И тут мы снова возвращаемся к вопросам, поставленным в начале: не воспринимаем ли мы Сада буквально, не предстает ли он перед нами как одно из самых передовых и разоблачительных проявлений обширного процесса общественного разложения и переустройства, превращаясь в некое подобие нарыва, который, вздувшись на больном теле, возомнил бы себя вправе от имени этого тела говорить? Его политический нигилизм был бы в таком случае, так сказать, лишь пагубным эпизодом коллективного процесса; его апология чистого преступления, его призыв к тому, чтобы пребывать в преступлении, были бы лишь попыткой извратить политический инстинкт, то есть инстинкт самосохранения коллектива. Ибо народ с глубоким удовлетворением предается уничтожению тех, кто ему противоположен; коллектив всегда – справедливо или ошибочно – чувствует, что для него пагубно, и поэтому скорее всего спутает жестокость и справедливость, не испытывая при этом каких-либо угрызений совести, ибо ритуалы, которые он способен изобрести у подножия эшафота, освободят его от необходимости прибегнуть к чистой жестокости, каковую он умеет придать своему облику и своим средствам.

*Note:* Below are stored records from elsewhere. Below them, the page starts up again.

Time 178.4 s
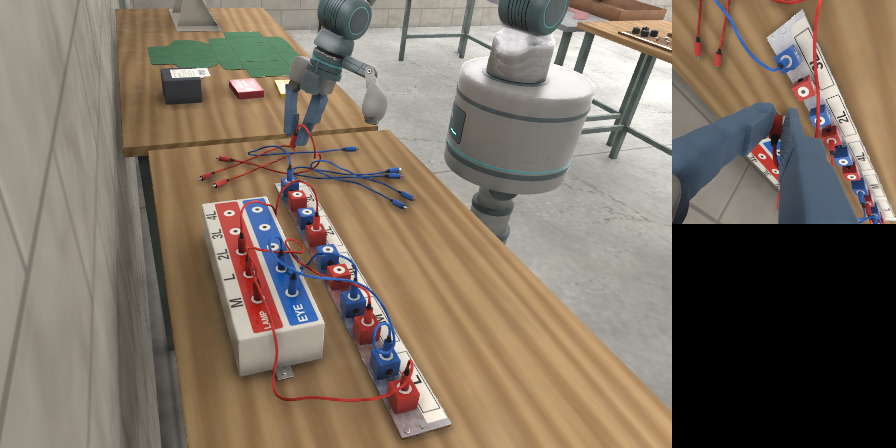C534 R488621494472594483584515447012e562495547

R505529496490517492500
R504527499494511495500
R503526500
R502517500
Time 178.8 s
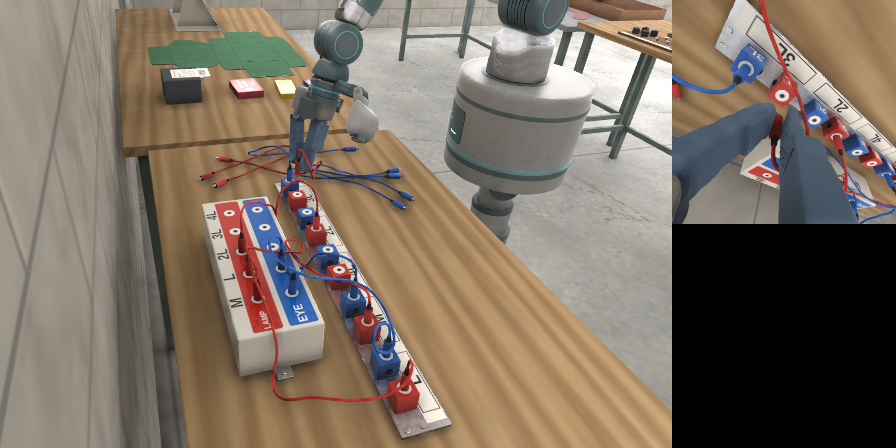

Остановимся на отрывке из памфлета Сада, содержащим следующее предупреждение: «Пусть меня не обвиняют в том, что я изобрел нечто опасное; пусть не говорят, что рискованно, как можно заключить из этих писаний, смягчать угрызения совести в душах преступников, что самое большое зло состоит в том, что мягкостью своей речи я поощряю склонность этих злодеев к преступлениям. Я категорически заявляю здесь, что не преследую ни одной из этих целей; я излагаю идеи, которые с сознательного возраста созревали во мне и распространению которых противился в течение многих веков гнусный деспотизм тиранов; тем хуже для тех, кого эти великие идеи смогут совратить; те, кто почерпнет одно лишь зло в философских рассуждениях, способны развратиться от чего угодно. Кто знает, может быть, на них окажет дурное влияние чтение Сенеки или Шаррона? Я разговариваю не с ними; я обращаюсь только к тем людям, которые способны меня понять, и они прочтут меня, не подвергаясь опасности».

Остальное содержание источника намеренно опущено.